Andrés Manuel López Obrador no quiere tener contrapesos en el ejercicio del poder.
Sus más recientes embates en contra de los ministros de la Suprema Corte de Justicia de la Nación por percibir (según su propio dicho) un salario de 600 mil pesos, información que fue categóricamente desmentida por el propio Poder Judicial Federal, la iniciativa del Partido del Trabajo de “elegir a los ministros por voto universal” y las declaraciones amenazantes de que “no han entendido la nueva realidad nacional”, son parte de una estrategia que pretende eliminar la última línea de contención que le impide restituir el hiperpresidencialismo priísta (con cabal salud cuando AMLO decidió afiliarse al partidazo) y cuyo yugo, nos costó a los mexicanos, más de 70 años quitarnos de encima.
Pero no solo es el Poder Judicial.
Los organismos constitucionales autónomos también están en el centro del odio presidencial. Respecto del Instituto Nacional de Transparencia, Acceso a la Información y Protección de Datos Personales (INAI), López Obrador ha afirmado en voz alta su “inutilidad” y “oneroso” mantenimiento, insinuando que nada pasaría en el país si fuera eliminado.

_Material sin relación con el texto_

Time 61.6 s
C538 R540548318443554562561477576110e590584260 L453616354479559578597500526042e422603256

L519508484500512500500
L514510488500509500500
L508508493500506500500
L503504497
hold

Bajo esa hipócrita visión de “austeridad” que no tiene empacho en pugnar por la desaparición de las instituciones construidas en la democracia como la Comisión Nacional de Derechos Humanos (CNDH), el Instituto Nacional Electoral (INE) y el INAI para ahorrar unos pesos; al mismo tiempo, se toman decisiones insensatas como la cancelación del nuevo aeropuerto o la eliminación por decreto de las comisiones bancarias que terminan provocando daños económicos exponencialmente más altos y más perjudiciales para la economía de los mexicanos.
Es la demagogia en el poder.
El cuadro se complementa con el amague a las universidades públicas de controlar el presupuesto que se les asigna con criterios de políticas y becas que serían establecidas por el gobierno federal, minando severamente su autonomía y aplicando un criterio político por encima de las necesidades académicas e institucionales de nuestras universidades.

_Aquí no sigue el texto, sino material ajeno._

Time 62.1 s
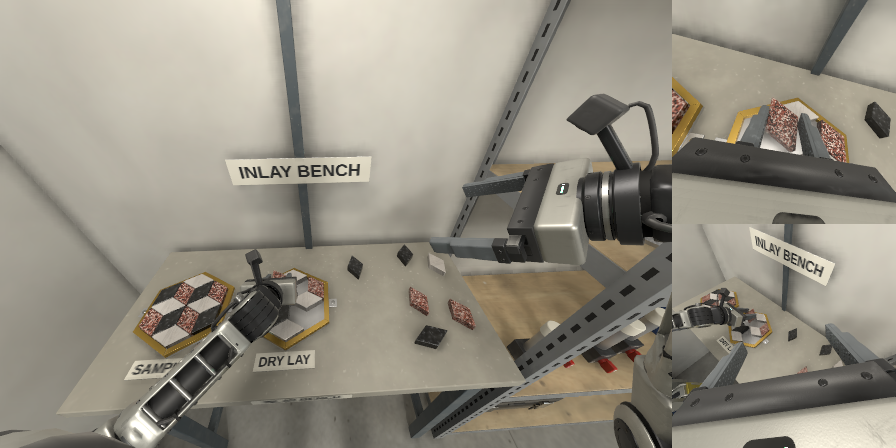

Es decir, a lo que apuesta López Obrador, es a recuperar el control político que el gobierno tuvo durante décadas de las instituciones educativas de nivel superior (el de la educación básica ya lo tiene asegurado a través de su iniciativa de abrogación de la reforma educativa y su impúdico pacto con Elba Esther Gordillo). El pensamiento crítico y liberal que se forma en escuelas y universidades es veneno puro para los líderes populistas, por eso quiere cortar de tajo con la simiente crítica del país.
Si el Poder Legislativo es una sastrería que confecciona los trajes a la medida que manda hacer con urgencia el emperador; si los gobernadores están en su mayoría postrados por gusto o por miedo; y si los partidos políticos de oposición siguen inmersos en la parálisis de la derrota; solo nos queda el Poder Judicial y los organismos constitucionales autónomos para contener al líder carismático que encarna la dictadura de las mayorías.
Si permitimos que AMLO someta la última contención que limita su autoritarismo, ya no habrá nada que le impida hacer lo que le dé la gana, aún si la Constitución o la Ley le ordenan expresamente lo contrario, como, por ejemplo, presentarse como candidato en 2021, o quedarse en el poder después de 2024.
Como candidato se presentaba como la encarnación del pueblo. Ahora como presidente, hay una nueva frase que define el neoabsolutismo de López Obrador: “El Estado soy yo”.